- Leader: Emil Georgiev
- Founders: Peter Slabakov Petar Beron Aleksandar Karakachanov Hristo Smolenov
- Founded: 11 April 1989
- Registered: 23 April 1990
- Headquarters: Sofia, zh.k. Mladost, bl. 309
- Ideology: Green politics Environmentalism
- Political position: Centre-left
- National affiliation: BSP for Bulgaria
- Colours: Green
- National Assembly: 0 / 240
- European Parliament: 0 / 17

Website
- ekoglasnost.bg

= Ecoglasnost =

Bulgarian environmental organisation

Ecoglasnost (Екогласност), also known as Independent Society of Ecoglasnost (Независимо сдружение Екогласност), is an independent Bulgarian environmental organization, established on 11 April 1989 and formally registered on 11 December 1989. Ecoglasnost became a founding member of the umbrella opposition movement Union of Democratic Forces on 7 December 1989, and gave rise to the Green Party of Bulgaria on 28 December 1989, the Political Club of Ecoglasnost in March 1990, and the National Movement of Ecoglasnost on 15 June 1991.
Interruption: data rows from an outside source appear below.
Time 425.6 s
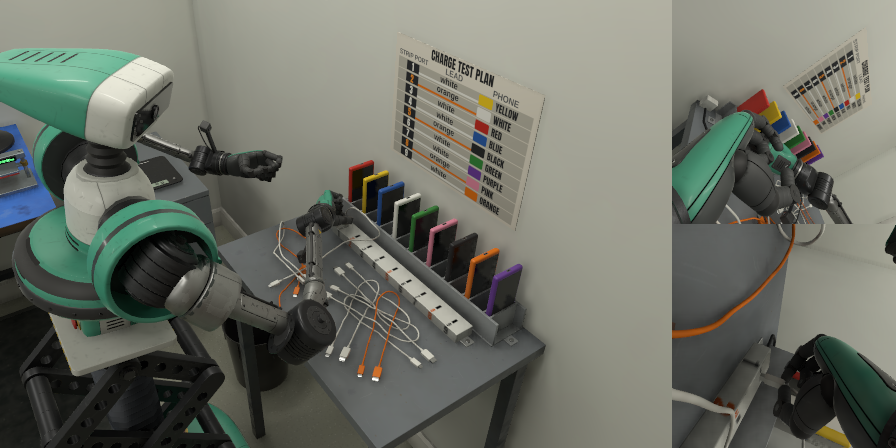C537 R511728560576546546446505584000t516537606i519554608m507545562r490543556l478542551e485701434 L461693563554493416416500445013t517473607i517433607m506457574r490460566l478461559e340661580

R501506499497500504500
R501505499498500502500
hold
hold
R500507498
Focusing its activities on several major environmental,
human rights and political issues, the organization rapidly gained public support to become the leading opposition to the Communist Party:

Recognized for its environmental mission, Prescott College is now applauding Eco-glasnost for its environmental and world peace efforts. ... This weekend in Tucson, the college presented its first Prescott College Environmental Award. The award was given to Dimitrina Petrova, a member of the steering committee of Eco-glasnost. ... For the past 44 years, Bulgaria had been without political dissent. Eco-glasnost changed that. The group now is the leading opposition to the Communist Party, but unlike the bloody struggles now leading many foreign countries into political reform, Bulgarians are taking a more peaceful road to freedom. ... What started in November as 110 Bulgarian environmentalists protesting what they called a possible environmental disaster caused by two government projects, later escalated into the peaceful fall of the communist Bulgarian government.
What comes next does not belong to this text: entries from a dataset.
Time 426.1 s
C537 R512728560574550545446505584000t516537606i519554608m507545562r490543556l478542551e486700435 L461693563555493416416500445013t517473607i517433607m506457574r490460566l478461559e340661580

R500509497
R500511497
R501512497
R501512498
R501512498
In particular, Ecoglasnost organized public petitions, lobbying and demonstrations against the controversial projects of diverting Struma and Mesta Rivers waters to the north, and building the Belene Nuclear Power Plant. Position papers and reports on these issues and on the preservation of Bulgarian nature heritage were disseminated as samizdat, made available to domestic and Western media, and submitted to national authorities as well as to the 35-nation CSCE Meeting on the Protection of the Environment held in Sofia from 16 October to 3 November 1989.
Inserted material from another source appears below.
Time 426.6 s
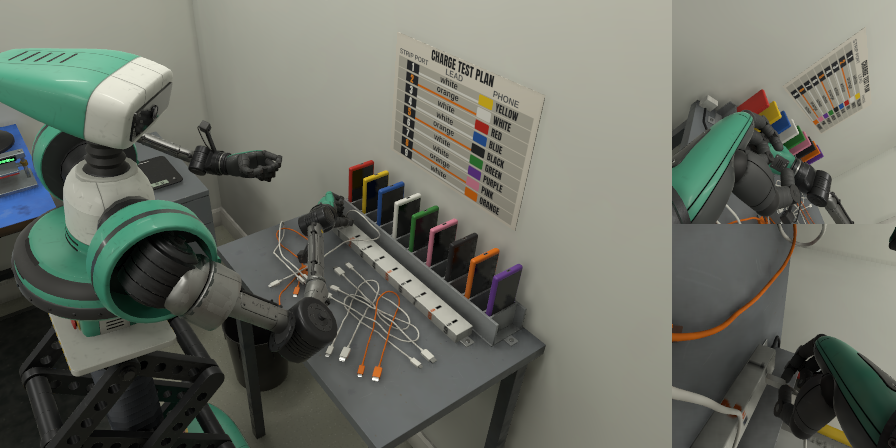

Ecoglasnost played an important role in the political process that lead to the regime change marked by the downfall of the longtime communist ruler Todor Zhivkov on 10 November 1989, paving the way to the restoration of democracy and market economy in Bulgaria:

On November 3, Ecoglasnost delivered the crucial blow to the Communist political system. ... At least 10,000 people came and marched to parliament, carrying posters and chanting the word ‘democracy’. It was a crucial breakthrough ... Just a week following the Ecoglasnost march, Zhivkov was sacked ...

Meanwhile, Bulgaria took a significant step yesterday towards legalizing the country's biggest opposition group, Ecoglasnost. ... Ten days ago Ecoglasnost a pro-reform ecology movement rallied more than 4,000 supporters in Sofia for the first unofficial demonstration to be authorized since Bulgaria came under communist rule.